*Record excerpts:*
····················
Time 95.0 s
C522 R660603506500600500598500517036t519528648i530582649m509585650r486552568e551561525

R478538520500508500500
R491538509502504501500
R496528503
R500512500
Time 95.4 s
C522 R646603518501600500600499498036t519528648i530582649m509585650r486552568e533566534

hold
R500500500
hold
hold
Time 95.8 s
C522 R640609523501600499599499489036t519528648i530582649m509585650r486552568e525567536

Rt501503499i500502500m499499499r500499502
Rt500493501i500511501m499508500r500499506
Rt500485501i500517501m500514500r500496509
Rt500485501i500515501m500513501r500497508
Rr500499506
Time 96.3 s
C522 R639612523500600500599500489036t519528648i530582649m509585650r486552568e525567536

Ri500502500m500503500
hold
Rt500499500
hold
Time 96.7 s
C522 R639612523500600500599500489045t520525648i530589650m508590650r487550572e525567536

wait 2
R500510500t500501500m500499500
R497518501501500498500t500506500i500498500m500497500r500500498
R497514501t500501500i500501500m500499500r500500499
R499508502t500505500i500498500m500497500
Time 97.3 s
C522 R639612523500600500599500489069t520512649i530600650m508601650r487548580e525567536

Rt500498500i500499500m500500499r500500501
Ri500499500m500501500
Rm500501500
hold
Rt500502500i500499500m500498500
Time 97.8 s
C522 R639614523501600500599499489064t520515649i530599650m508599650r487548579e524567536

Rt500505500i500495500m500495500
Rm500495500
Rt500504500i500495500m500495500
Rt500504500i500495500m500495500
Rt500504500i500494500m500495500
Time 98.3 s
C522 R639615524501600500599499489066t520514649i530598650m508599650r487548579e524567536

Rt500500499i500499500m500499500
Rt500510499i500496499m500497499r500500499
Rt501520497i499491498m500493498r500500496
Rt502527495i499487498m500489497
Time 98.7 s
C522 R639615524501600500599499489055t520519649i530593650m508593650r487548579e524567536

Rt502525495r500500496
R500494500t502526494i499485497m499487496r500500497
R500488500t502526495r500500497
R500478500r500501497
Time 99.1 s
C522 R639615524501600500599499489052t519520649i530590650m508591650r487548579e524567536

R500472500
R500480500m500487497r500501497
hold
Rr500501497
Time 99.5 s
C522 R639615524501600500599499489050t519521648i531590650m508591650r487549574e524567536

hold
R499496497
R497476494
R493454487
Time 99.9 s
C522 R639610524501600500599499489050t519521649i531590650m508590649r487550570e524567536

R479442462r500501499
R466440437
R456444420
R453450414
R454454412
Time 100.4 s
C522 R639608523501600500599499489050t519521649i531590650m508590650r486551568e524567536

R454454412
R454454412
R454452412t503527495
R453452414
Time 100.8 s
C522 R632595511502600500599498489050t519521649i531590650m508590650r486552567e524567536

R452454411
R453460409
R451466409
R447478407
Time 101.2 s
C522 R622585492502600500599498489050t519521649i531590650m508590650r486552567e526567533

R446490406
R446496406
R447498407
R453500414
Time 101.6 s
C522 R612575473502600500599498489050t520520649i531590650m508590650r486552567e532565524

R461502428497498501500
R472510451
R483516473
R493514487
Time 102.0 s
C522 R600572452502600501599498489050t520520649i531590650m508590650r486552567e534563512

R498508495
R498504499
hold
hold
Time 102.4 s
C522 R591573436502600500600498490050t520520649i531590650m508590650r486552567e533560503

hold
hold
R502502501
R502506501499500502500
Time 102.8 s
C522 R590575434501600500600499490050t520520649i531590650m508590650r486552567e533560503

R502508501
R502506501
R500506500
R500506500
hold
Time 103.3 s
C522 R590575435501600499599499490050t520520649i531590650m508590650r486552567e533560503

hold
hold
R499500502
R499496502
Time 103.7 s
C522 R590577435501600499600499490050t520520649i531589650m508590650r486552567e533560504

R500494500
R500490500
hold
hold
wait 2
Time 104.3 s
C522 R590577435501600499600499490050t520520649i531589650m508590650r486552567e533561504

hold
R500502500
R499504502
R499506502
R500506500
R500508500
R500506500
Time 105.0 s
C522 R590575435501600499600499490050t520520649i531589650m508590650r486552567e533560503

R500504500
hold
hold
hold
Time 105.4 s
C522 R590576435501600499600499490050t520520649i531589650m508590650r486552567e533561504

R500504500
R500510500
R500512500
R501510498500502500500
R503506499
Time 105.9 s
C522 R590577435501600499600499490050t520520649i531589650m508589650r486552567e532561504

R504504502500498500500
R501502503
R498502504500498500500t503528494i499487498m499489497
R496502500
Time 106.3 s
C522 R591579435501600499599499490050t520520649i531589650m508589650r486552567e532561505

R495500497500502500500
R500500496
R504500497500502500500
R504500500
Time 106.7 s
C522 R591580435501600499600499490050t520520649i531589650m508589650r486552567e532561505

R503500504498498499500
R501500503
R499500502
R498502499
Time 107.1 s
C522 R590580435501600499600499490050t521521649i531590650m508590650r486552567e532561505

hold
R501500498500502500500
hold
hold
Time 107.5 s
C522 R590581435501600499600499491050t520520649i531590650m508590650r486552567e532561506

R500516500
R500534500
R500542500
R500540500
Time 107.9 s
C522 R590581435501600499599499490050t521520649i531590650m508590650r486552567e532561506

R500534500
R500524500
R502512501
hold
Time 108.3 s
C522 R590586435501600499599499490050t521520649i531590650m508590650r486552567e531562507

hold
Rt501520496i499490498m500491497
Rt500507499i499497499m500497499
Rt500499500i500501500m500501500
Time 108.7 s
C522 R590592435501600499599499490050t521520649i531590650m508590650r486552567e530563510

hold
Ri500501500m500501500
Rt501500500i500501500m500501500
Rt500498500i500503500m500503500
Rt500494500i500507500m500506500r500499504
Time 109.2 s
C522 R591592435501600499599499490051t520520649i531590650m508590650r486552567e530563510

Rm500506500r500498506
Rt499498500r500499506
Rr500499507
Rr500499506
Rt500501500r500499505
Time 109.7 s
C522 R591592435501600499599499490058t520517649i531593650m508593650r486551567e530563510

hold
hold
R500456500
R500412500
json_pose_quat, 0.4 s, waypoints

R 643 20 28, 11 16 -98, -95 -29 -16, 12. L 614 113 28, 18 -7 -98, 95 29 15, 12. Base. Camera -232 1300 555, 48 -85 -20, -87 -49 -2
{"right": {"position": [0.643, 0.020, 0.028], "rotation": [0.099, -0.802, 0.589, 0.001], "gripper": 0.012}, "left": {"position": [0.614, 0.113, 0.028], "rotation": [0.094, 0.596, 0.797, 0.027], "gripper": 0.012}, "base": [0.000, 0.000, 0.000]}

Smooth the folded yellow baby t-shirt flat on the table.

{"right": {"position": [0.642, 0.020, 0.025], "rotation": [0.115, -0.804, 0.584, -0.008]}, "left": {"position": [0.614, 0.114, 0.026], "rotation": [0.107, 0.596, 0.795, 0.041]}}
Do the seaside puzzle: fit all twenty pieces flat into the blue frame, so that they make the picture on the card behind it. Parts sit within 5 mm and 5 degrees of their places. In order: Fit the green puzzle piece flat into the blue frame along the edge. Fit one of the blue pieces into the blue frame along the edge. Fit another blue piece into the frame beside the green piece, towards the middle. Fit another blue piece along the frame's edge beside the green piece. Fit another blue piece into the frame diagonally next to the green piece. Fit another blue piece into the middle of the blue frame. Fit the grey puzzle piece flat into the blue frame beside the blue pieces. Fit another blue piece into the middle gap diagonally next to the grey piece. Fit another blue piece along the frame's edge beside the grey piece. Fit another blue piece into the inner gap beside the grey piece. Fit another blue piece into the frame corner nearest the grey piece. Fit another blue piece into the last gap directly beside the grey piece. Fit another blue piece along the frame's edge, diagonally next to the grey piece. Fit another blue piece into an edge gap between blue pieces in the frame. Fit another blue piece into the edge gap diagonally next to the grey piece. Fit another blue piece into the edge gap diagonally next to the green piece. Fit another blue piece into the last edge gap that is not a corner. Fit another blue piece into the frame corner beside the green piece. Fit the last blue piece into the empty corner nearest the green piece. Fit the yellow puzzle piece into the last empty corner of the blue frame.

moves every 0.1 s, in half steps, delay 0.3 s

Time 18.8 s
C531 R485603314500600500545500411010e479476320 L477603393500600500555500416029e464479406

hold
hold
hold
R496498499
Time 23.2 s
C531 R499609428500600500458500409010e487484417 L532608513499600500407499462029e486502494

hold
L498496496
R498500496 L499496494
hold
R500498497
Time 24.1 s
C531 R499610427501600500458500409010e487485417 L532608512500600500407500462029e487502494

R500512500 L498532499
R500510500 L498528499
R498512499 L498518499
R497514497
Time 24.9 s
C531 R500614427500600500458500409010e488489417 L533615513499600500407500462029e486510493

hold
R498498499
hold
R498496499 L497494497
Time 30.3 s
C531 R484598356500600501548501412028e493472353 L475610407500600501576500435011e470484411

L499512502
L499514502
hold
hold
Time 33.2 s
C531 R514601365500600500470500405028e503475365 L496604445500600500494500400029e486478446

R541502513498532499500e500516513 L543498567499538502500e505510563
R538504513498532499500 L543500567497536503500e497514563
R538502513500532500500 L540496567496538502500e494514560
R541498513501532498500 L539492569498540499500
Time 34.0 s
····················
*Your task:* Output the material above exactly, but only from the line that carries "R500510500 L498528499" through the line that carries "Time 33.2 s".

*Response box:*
R500510500 L498528499
R498512499 L498518499
R497514497
Time 24.9 s
C531 R500614427500600500458500409010e488489417 L533615513499600500407500462029e486510493

hold
R498498499
hold
R498496499 L497494497
Time 30.3 s
C531 R484598356500600501548501412028e493472353 L475610407500600501576500435011e470484411

L499512502
L499514502
hold
hold
Time 33.2 s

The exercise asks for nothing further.